Hi, I'm Gina. Don't call me GiGi. I'm not a child, contrary to popular belief. There shouldn't be anyone reading this, unless my psychologist breaks her contract. Or my mother once again decides I'm having intercourse and doing drugs and goes through my room again. My town has practically nobody in it, who would I be having sex with anyway? I could give somebody a whole tour of this shithole in ten minutes. We have a school, a food store, couple random run-down shops here and there, and the pride and joy of our town: the football field. It probably sounds cliche, and honestly it is. It's like Friday Night Lights but with murder. Oh, forgot to mention, we have a serial killer. Nobody can catch them, can't even identify them. They're known as Killer Banksy, because they always make an art piece out of the crime scene. Absolutely gorgeous pieces may I say. I still don't understand why Dr. Karrie is making me do this.

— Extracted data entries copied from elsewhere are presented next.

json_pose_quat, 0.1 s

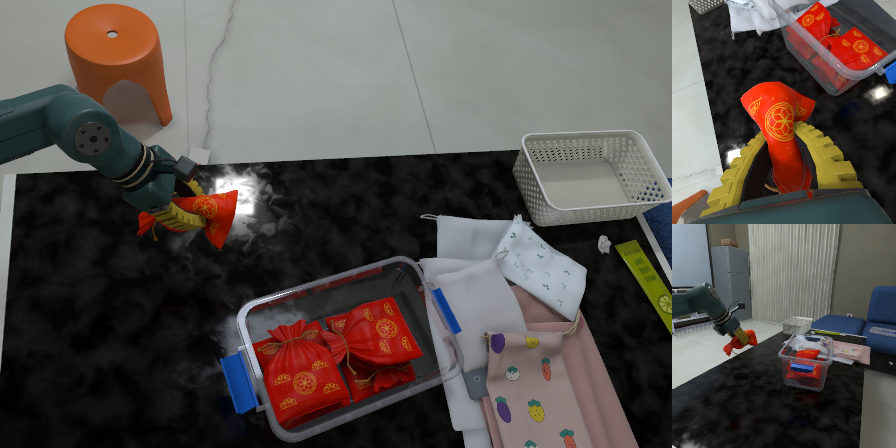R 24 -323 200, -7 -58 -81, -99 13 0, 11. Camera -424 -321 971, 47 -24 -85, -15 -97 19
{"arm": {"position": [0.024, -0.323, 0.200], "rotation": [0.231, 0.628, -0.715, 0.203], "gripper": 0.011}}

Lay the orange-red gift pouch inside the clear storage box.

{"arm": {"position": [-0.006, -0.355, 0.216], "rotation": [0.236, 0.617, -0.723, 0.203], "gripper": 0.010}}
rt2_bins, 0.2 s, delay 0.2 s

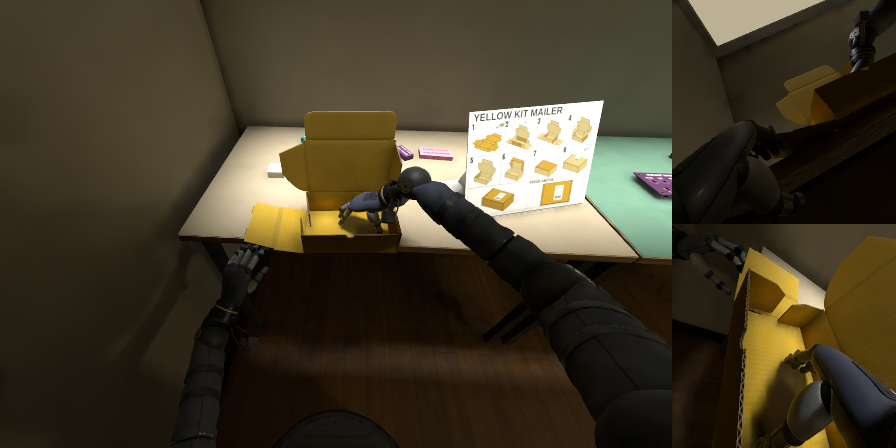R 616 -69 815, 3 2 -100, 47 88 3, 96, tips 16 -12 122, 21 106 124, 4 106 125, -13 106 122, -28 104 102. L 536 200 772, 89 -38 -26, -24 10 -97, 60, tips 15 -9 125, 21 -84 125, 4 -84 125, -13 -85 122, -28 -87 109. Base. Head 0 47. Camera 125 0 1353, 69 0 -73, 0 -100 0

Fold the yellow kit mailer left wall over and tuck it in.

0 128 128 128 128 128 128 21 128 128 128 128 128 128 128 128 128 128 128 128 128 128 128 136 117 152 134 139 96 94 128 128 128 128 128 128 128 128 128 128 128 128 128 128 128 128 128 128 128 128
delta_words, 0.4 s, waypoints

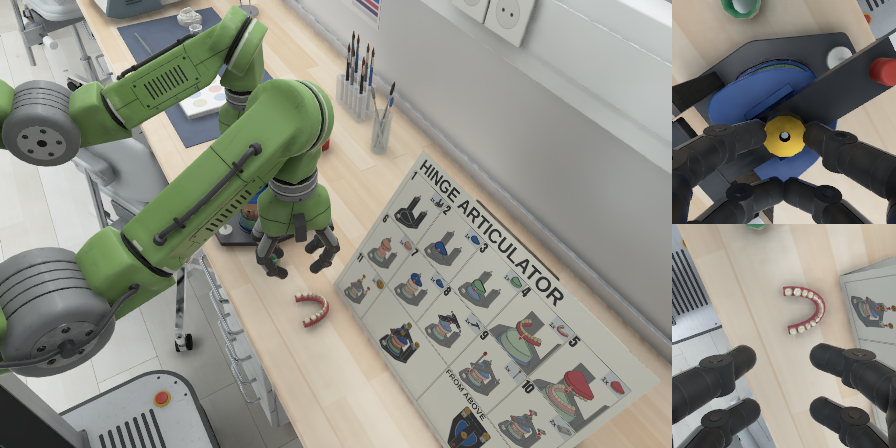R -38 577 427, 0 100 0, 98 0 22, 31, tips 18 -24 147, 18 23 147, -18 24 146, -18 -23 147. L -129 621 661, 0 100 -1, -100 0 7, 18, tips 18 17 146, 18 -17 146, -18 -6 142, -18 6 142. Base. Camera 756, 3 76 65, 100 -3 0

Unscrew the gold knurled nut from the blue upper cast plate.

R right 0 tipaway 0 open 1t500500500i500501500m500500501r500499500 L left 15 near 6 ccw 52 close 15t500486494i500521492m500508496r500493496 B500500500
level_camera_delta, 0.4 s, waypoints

All I'm doing is talking to an inanimate object in the form of writing. At least it's not those stupid ink blots. She's all like:
"What do you see?" And I go:
"Ink on paper."
"I mean, what do you really see?"
"I don't know, a face?"
"OH MY GOSH! You have cancer!"
Stupidest shit on the planet. I guess through this she wants me to get out my feelings through writing. I have feelings. I just don't need to cry all the time. I'm entirely and completely fine, yet I still required to write in a book. Now I'm all worked up, and as Dr. Karrie says:
"Just put everything down and breathe. In and out. Like this!" Then she'll proceed to let out the most obnoxious breaths you've ever heard. Stupid, but it works. I'll see you tomorrow. No, I won't. You're a book. You're not real. Fuck this shit.